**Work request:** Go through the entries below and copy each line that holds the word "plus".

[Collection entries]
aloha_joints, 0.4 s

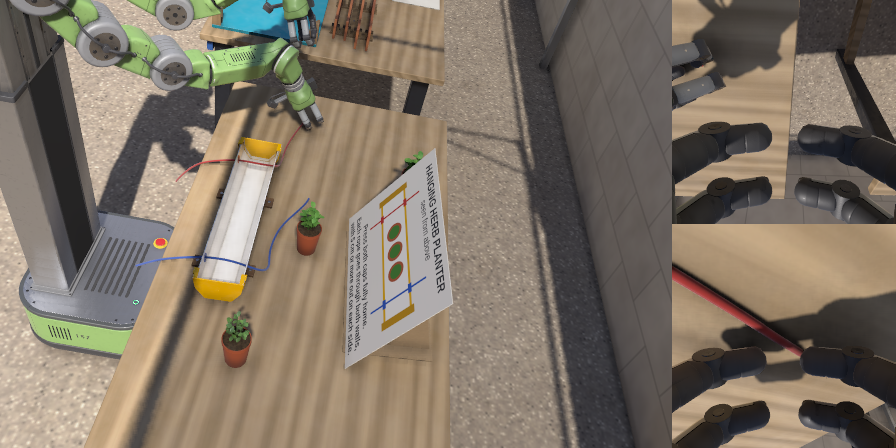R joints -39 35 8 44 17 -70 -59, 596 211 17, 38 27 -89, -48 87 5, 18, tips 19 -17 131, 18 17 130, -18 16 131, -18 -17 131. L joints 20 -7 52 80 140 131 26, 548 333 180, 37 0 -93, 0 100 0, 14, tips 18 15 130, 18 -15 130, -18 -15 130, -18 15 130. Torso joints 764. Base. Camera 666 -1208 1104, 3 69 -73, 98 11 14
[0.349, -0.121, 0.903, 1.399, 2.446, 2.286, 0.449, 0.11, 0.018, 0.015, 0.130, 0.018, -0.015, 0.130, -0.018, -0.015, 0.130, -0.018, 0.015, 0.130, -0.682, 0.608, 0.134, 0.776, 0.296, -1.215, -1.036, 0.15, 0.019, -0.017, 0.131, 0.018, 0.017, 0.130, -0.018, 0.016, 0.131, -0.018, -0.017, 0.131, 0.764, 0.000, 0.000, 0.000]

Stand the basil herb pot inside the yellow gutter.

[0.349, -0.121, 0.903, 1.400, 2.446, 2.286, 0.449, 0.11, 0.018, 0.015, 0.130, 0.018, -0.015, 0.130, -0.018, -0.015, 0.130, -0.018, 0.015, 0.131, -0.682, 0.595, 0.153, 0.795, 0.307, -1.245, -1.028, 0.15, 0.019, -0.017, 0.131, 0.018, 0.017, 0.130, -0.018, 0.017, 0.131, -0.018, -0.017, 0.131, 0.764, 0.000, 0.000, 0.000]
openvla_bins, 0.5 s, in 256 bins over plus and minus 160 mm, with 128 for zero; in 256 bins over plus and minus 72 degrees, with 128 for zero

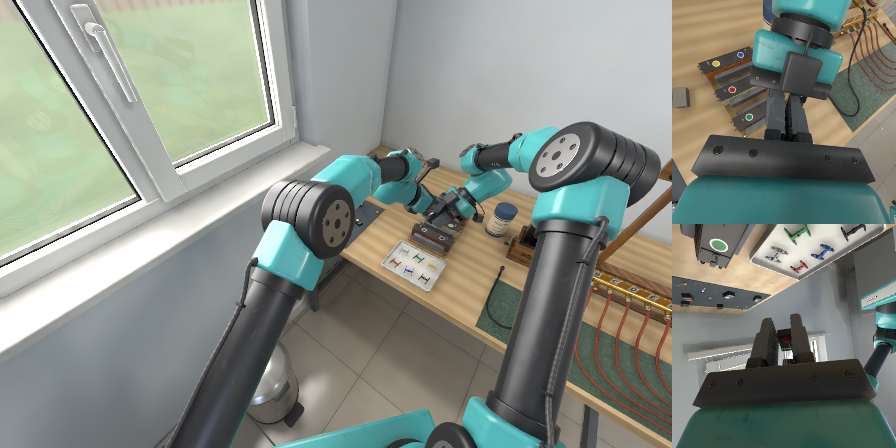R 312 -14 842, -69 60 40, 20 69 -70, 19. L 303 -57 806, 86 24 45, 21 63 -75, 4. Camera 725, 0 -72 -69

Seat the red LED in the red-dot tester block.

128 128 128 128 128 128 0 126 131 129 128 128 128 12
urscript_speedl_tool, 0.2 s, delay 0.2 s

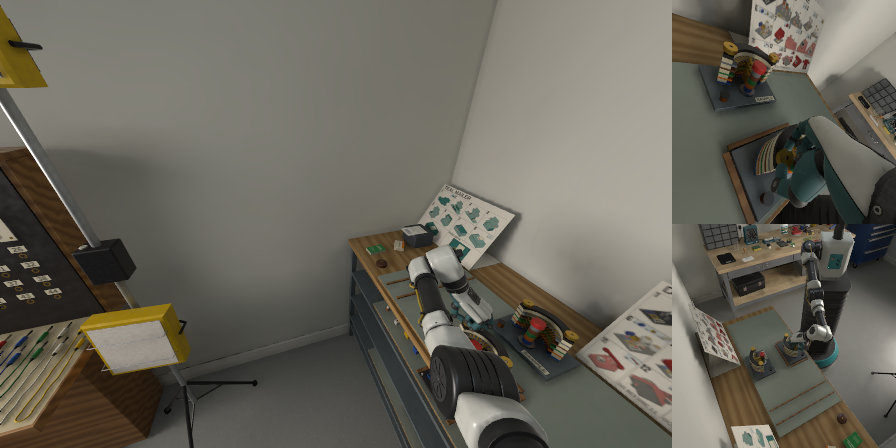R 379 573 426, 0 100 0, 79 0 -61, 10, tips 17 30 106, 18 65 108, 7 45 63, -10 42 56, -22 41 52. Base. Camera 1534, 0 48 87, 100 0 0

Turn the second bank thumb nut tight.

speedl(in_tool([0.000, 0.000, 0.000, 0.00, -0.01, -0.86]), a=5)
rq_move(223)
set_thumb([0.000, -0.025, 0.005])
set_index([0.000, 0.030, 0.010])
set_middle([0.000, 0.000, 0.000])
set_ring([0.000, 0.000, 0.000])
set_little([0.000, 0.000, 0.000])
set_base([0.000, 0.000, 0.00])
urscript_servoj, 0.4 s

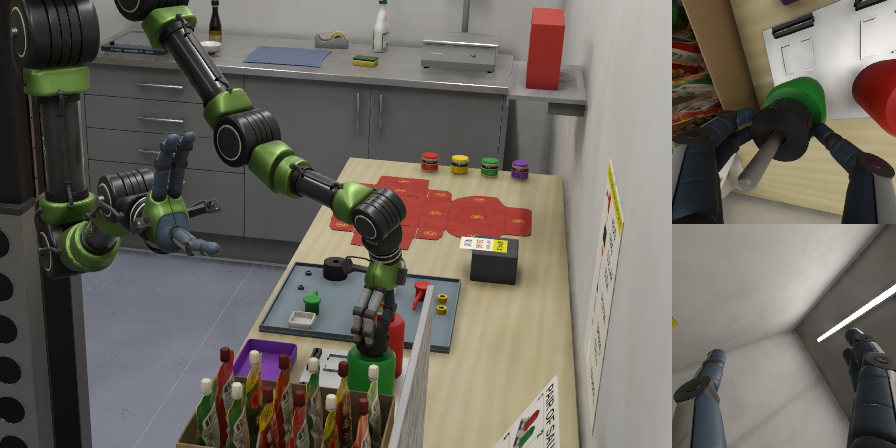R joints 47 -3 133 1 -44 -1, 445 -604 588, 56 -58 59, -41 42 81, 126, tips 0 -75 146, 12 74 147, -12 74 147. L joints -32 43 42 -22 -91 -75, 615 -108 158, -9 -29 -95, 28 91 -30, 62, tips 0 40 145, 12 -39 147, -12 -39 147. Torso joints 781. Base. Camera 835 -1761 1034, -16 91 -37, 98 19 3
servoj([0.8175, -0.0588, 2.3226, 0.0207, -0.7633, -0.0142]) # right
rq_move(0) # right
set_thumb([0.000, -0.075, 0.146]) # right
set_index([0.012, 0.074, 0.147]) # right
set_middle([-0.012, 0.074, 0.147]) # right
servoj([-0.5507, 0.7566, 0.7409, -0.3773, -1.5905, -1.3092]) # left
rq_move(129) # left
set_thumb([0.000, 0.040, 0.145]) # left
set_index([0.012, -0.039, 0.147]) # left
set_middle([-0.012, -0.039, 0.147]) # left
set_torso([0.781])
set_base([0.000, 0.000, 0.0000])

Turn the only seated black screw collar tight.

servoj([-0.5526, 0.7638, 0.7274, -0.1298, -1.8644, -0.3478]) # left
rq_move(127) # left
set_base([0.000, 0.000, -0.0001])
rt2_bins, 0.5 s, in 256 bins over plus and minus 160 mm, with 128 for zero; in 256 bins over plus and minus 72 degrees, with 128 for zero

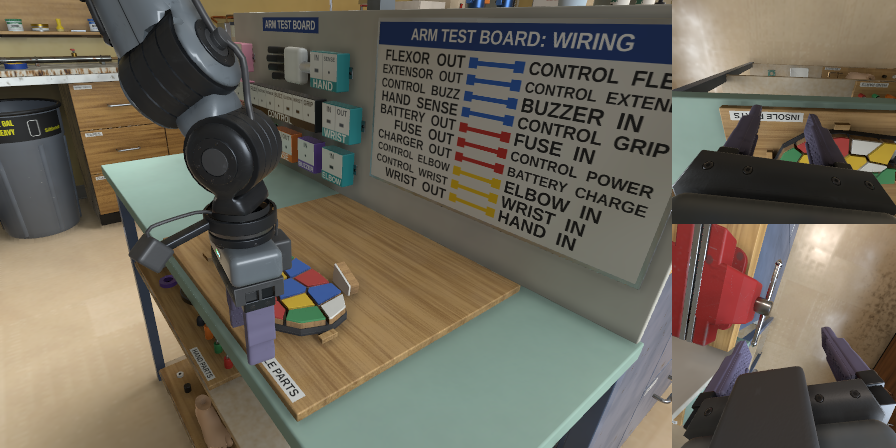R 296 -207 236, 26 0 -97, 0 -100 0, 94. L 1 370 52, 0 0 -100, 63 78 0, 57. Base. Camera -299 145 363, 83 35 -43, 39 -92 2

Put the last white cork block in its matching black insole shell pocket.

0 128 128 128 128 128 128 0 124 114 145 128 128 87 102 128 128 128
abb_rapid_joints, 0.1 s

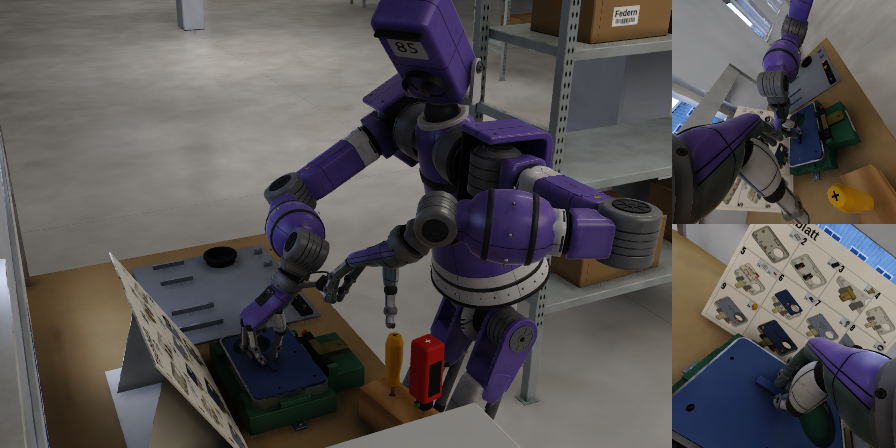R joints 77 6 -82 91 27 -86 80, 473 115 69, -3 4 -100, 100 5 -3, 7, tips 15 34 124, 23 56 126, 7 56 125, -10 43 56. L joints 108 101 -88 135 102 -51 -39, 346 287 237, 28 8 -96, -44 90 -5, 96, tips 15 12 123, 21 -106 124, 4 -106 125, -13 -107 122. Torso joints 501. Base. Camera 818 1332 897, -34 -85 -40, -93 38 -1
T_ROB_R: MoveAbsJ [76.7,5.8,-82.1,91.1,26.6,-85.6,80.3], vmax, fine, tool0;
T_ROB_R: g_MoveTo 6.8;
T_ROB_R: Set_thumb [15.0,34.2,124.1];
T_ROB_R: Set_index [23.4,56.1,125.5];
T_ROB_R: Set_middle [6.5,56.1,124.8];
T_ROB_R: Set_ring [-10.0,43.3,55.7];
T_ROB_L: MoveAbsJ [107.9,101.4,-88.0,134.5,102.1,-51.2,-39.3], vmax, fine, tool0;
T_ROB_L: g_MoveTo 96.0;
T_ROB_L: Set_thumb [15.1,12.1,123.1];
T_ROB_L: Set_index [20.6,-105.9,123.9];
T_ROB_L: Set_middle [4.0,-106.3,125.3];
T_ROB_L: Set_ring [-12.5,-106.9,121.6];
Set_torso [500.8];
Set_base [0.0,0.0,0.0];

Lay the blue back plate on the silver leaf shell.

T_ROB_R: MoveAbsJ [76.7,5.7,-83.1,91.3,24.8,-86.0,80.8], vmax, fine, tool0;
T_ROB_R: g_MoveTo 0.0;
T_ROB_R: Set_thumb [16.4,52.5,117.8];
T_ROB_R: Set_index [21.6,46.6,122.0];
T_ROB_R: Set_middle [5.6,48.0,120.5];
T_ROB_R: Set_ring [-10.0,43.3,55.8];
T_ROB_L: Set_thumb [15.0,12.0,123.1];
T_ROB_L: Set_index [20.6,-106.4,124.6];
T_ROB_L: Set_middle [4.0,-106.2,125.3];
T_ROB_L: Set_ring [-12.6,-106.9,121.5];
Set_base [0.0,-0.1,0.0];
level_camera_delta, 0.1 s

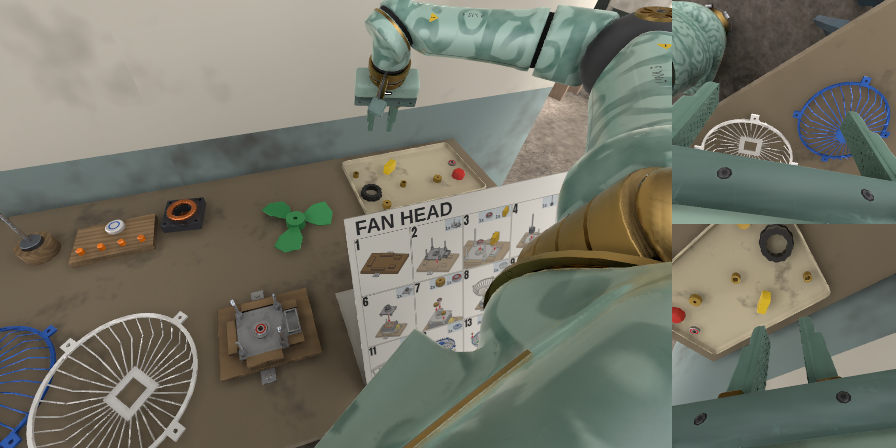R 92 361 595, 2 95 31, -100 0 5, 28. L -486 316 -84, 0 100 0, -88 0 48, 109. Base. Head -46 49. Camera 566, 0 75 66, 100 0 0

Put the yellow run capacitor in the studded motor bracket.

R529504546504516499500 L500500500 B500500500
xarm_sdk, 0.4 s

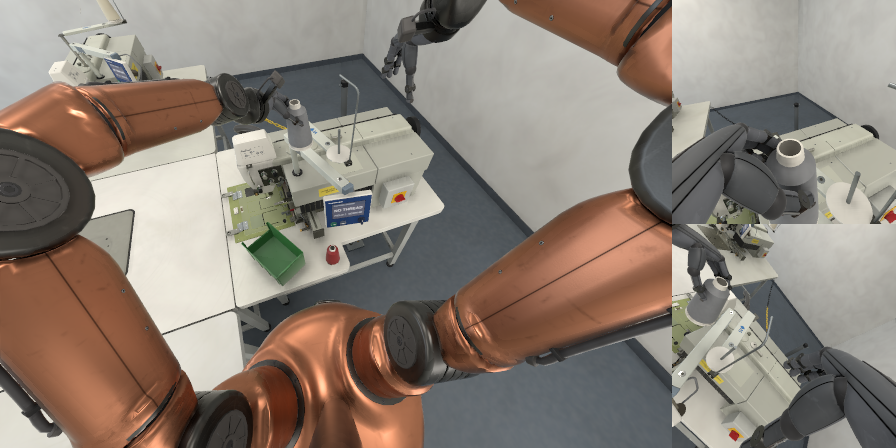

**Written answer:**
openvla_bins, 0.5 s, in 256 bins over plus and minus 160 mm, with 128 for zero; in 256 bins over plus and minus 72 degrees, with 128 for zero
rt2_bins, 0.5 s, in 256 bins over plus and minus 160 mm, with 128 for zero; in 256 bins over plus and minus 72 degrees, with 128 for zero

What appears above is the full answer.